In theory, in a pair of operators, the upstream operator can be the initiator and work with the internals of the downstream operator. In practice, so far, we implemented fusion the other way around: the downstream operator works with the internals of the upstream operator.
However, going for a full custom interaction is not advised because that may lead to a complete custom implementation and duplication of a lot of code. (That being said, unfortunately,
ConditionalSubscriber requires code duplication to avoid casting.)
Currently, Rsc and Reactor can do two kinds of micro-fusion: conditional and queue-based. On a second dimension, we can think 3 kinds of operators:
- sources that support fusion (range(), UnicastProcessor)
- intermediate operators that may support fusion (concatMap, observeOn, groupBy, window)
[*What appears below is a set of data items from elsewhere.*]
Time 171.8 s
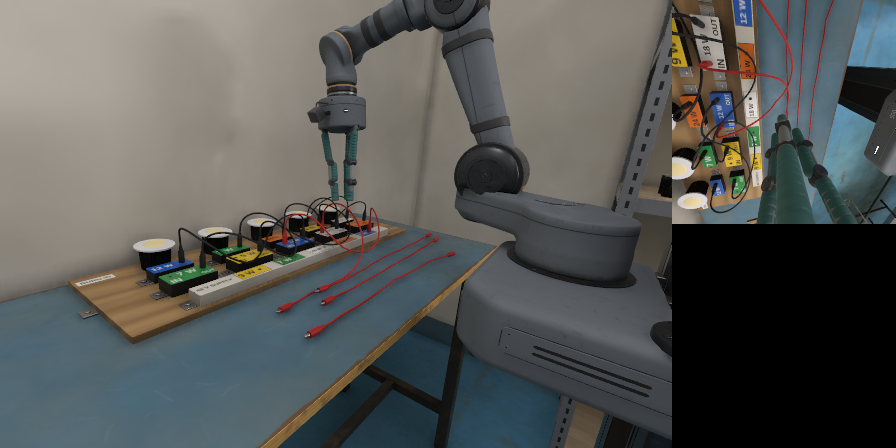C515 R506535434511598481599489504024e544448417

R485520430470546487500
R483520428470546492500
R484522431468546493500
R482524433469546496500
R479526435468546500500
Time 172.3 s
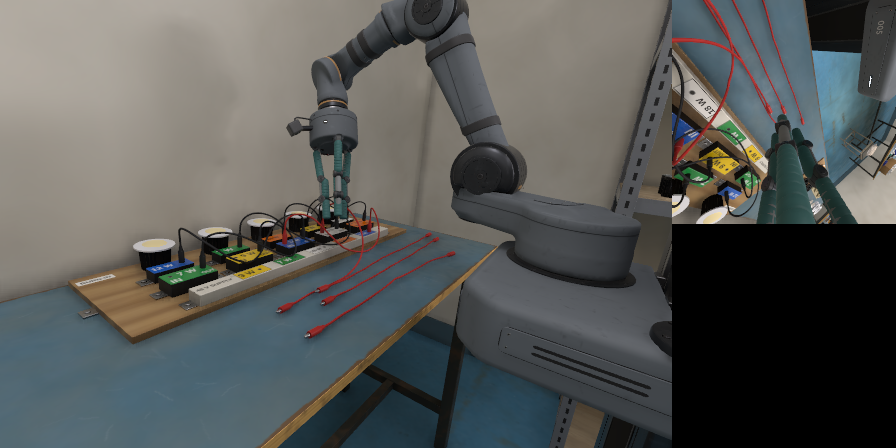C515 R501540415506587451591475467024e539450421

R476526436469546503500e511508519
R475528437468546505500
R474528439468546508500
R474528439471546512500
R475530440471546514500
- front fusion (concatMap)
- back fusion (groupBy)
- transitive fusion (map, filter)
- consumers (flatMap inner, zip)
The third dimension appears with queue-based fusion where the source can be synchronous (i.e., fromArray) or asynchronous (UnicastProcessor).
Conditional micro-fusion
The conditional micro-fusion ability is indicated by an interface: ConditionalSubscriber extending Subscriber with one extra method:
public interface ConditionalSubscriber<T> extends Subscriber<T> {
boolean onNextIf(T t);
}
If a source or intermediate operator sees that its consumer is a ConditionalSubscriber it may call the onNextIf method. (By nature, this means a synchronous execution and response, thus conditional fusion is for synchronous cases only.)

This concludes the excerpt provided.